With some success, I've been using the
UKB_UNCONFOUND_v2 pipeline, but instead of installing the crucial
bb_pipeline_v_2.0 myself, I have been using the installed version on Rescomp.
This has worked fine until it came to run
gen_STRUCTMOTION/script_predict.py which failed with the error
Traceback (most recent call last): File "./script_predict.py", line 35, in <module> final_model = pickle.load(open('MODEL/model.p','rb')) File "/gpfs2/well/win/projects/ukbiobank/fbp/bb_pipeline_v_2.0/bb_python/bb_python/lib/python3.5/site-packages/sklearn/grid_search.py", line 24, in <module> from .cross_validation import check_cv File "/gpfs2/well/win/projects/ukbiobank/fbp/bb_pipeline_v_2.0/bb_python/bb_python/lib/python3.5/site-packages/sklearn/cross_validation.py", line 32, in <module> from .metrics.scorer import check_scoring File "/gpfs2/well/win/projects/ukbiobank/fbp/bb_pipeline_v_2.0/bb_python/bb_python/lib/python3.5/site-packages/sklearn/metrics/__init__.py", line 7, in <module> from .ranking import auc File "/gpfs2/well/win/projects/ukbiobank/fbp/bb_pipeline_v_2.0/bb_python/bb_python/lib/python3.5/site-packages/sklearn/metrics/ranking.py", line 32, in <module> from ..utils.stats import rankdata File "/gpfs2/well/win/projects/ukbiobank/fbp/bb_pipeline_v_2.0/bb_python/bb_python/lib/python3.5/site-packages/sklearn/utils/stats.py", line 2, in <module> from scipy.stats import rankdata as _sp_rankdata File "/gpfs2/well/win/projects/ukbiobank/fbp/bb_pipeline_v_2.0/bb_python/bb_python/lib/python3.5/site-packages/scipy/stats/__init__.py", line 344, in <module> from .stats import * File "/gpfs2/well/win/projects/ukbiobank/fbp/bb_pipeline_v_2.0/bb_python/bb_python/lib/python3.5/site-packages/scipy/stats/stats.py", line 176, in <module> from . import distributions, mstats_basic, _stats File "/gpfs2/well/win/projects/ukbiobank/fbp/bb_pipeline_v_2.0/bb_python/bb_python/lib/python3.5/site-packages/scipy/stats/distributions.py", line 13, in <module> from . import _continuous_distns File "/gpfs2/well/win/projects/ukbiobank/fbp/bb_pipeline_v_2.0/bb_python/bb_python/lib/python3.5/site-packages/scipy/stats/_continuous_distns.py", line 17, in <module> from scipy._lib._numpy_compat import broadcast_to File "/gpfs2/well/win/projects/ukbiobank/fbp/bb_pipeline_v_2.0/bb_python/bb_python/lib/python3.5/site-packages/scipy/_lib/_numpy_compat.py", line 10, in <module> from numpy.testing.nosetester import import_nose ImportError: No module named 'numpy.testing.nosetester'
which seems to be an error replicated in this stack exchange posting, identified as a 3-way conflict with particular versions of
Notably, there is a difference in the versions specified in
bb_pipeline_v_2.0/initvars on the repo and on rescomp. On the
bb_pipeline_v_2.0 repo bb_python/python_installation/install_bb_python.sh only installs 10 packages, while the same
install_bb_python.sh file on Rescomp installs 62 packages. While both have
sklearn pinned versions that shouldn't create this problem, subsequent installs must bring up the version.

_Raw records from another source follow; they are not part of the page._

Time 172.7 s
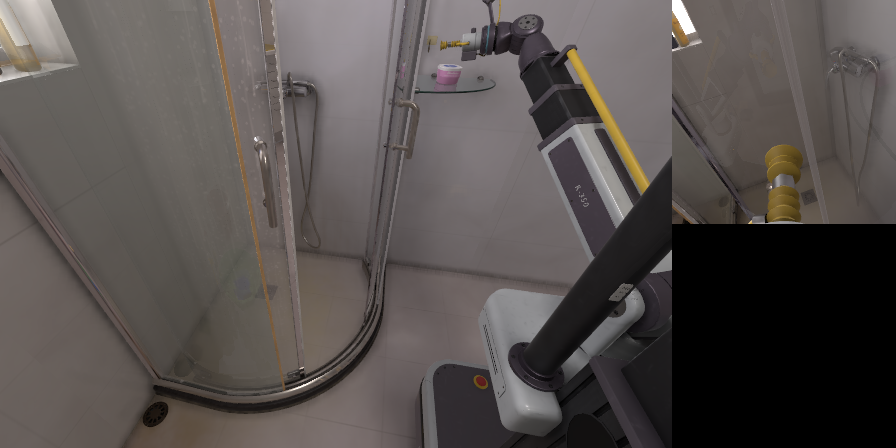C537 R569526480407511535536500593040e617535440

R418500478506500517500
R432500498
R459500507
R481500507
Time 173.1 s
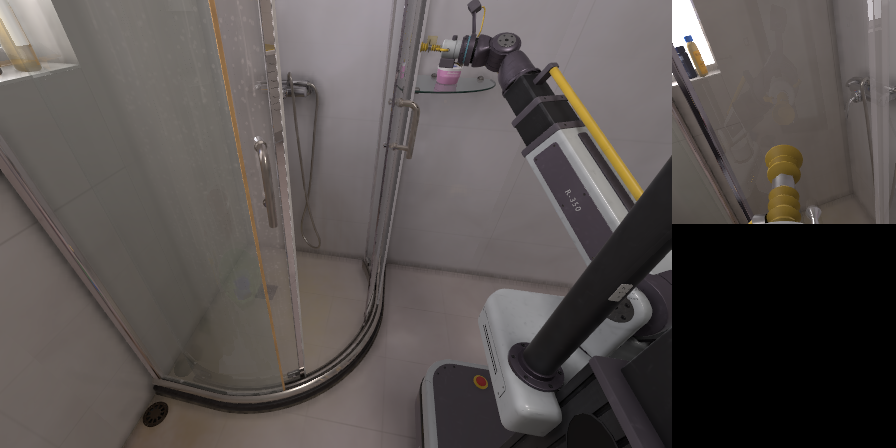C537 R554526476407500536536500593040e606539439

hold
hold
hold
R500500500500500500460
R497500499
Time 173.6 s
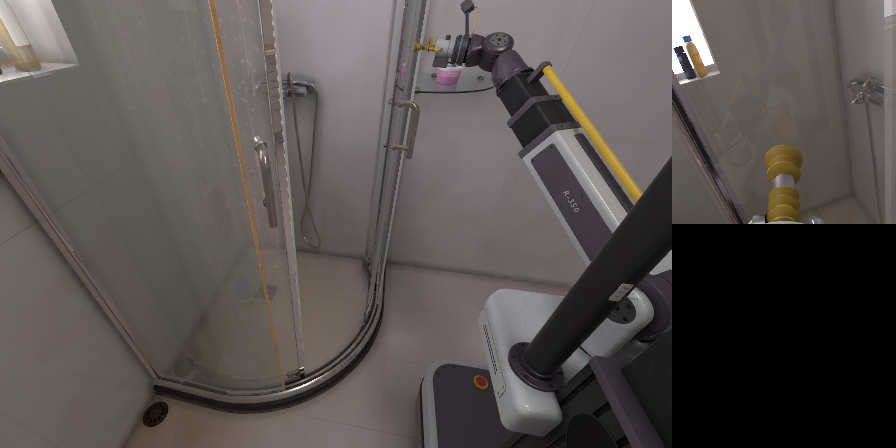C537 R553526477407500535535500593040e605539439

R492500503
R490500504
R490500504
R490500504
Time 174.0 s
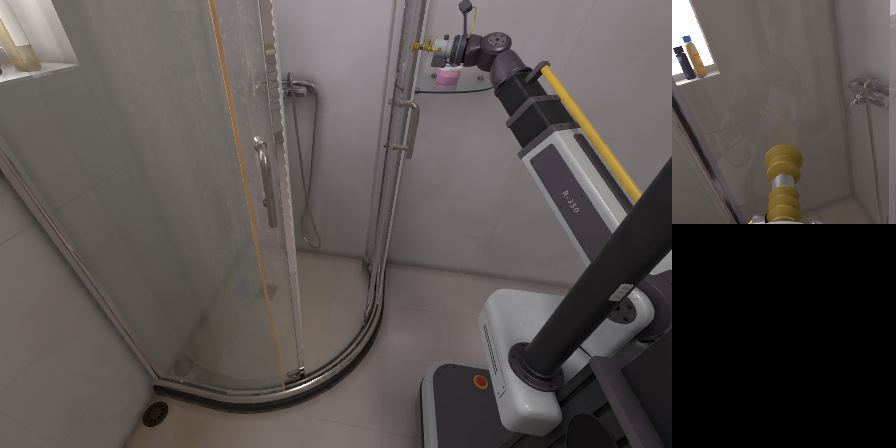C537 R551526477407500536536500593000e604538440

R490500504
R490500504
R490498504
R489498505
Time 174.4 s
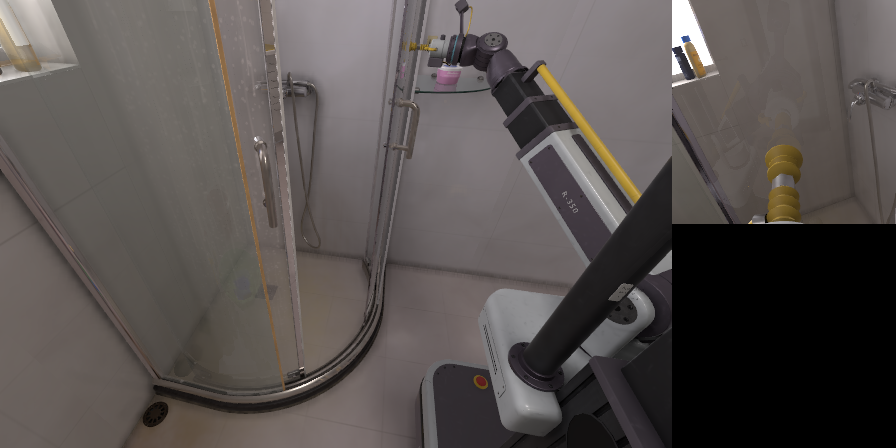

numpy repo pin: 1.11.1 numpy repo version after all installs: 1.12.0 numpy Rescomp pin: 1.12.0 numpy Rescomp version after all installs: 1.18.1
For scipy and scikit-learn, repo and rescomp versions are the same, and the pinned and final install also the same (0.18.0 and 0.17.1, respectively).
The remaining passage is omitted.